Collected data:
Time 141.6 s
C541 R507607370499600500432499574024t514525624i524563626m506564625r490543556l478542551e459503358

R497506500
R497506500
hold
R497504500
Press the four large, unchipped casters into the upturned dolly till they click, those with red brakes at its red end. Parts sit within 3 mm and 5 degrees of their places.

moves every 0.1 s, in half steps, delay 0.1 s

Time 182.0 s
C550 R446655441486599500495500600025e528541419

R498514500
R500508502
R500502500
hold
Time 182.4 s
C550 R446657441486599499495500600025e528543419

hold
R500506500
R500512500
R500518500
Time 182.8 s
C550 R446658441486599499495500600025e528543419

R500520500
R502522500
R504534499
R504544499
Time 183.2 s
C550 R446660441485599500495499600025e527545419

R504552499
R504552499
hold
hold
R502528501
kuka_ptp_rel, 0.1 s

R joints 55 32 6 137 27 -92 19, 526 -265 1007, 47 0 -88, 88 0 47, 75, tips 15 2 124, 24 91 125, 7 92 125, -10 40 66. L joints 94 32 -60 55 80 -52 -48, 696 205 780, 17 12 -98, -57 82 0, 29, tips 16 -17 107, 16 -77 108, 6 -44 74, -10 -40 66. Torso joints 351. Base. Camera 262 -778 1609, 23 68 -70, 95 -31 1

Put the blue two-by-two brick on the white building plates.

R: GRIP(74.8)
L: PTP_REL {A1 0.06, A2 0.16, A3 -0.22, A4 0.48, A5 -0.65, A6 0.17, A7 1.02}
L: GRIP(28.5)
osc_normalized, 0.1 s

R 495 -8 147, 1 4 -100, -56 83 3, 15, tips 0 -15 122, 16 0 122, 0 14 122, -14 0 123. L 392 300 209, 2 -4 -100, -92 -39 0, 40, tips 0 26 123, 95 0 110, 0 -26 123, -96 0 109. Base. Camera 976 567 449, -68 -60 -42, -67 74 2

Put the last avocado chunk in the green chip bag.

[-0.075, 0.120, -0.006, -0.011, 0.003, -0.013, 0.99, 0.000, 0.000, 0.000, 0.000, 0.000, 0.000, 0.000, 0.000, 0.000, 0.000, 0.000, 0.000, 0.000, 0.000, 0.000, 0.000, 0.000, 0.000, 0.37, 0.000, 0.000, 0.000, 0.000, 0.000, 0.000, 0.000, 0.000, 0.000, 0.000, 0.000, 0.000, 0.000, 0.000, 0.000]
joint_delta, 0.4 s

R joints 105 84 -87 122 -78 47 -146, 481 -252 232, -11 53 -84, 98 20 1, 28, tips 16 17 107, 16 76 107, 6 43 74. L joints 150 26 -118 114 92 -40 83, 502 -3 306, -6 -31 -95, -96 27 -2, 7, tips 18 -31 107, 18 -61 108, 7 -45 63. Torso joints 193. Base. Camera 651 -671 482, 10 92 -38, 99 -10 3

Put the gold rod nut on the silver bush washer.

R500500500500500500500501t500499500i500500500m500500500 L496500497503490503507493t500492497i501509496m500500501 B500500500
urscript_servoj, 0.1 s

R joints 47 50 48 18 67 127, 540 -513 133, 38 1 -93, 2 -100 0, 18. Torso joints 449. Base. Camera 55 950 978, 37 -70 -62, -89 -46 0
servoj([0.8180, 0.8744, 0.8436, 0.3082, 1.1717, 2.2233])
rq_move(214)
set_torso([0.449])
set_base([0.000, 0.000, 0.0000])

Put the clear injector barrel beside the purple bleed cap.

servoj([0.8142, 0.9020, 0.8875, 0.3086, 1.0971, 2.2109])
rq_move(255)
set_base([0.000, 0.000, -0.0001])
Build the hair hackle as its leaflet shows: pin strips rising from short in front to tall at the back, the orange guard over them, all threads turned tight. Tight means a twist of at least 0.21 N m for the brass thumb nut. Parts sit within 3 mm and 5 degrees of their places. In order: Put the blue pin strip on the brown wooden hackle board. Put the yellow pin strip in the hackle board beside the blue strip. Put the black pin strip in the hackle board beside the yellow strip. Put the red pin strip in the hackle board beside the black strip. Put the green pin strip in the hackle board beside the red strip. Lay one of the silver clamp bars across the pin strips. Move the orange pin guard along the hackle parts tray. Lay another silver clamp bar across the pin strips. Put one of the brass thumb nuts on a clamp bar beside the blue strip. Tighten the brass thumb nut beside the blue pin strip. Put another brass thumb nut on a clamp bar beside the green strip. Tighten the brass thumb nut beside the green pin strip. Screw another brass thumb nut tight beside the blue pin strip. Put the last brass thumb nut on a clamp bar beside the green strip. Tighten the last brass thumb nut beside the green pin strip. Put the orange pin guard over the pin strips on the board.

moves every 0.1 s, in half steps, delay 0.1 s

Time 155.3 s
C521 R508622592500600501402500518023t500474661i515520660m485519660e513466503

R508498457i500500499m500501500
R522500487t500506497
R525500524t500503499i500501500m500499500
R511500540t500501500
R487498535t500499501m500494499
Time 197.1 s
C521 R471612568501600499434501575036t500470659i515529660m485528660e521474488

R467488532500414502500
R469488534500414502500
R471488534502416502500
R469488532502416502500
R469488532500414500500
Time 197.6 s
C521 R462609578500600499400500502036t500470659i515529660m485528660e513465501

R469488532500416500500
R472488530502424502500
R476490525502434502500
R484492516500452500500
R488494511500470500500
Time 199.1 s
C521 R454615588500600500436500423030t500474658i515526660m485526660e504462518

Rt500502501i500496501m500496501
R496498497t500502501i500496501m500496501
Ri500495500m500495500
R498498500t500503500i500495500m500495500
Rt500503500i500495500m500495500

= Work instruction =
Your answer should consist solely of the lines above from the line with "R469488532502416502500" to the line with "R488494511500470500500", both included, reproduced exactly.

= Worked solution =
R469488532502416502500
R469488532500414500500
Time 197.6 s
C521 R462609578500600499400500502036t500470659i515529660m485528660e513465501

R469488532500416500500
R472488530502424502500
R476490525502434502500
R484492516500452500500
R488494511500470500500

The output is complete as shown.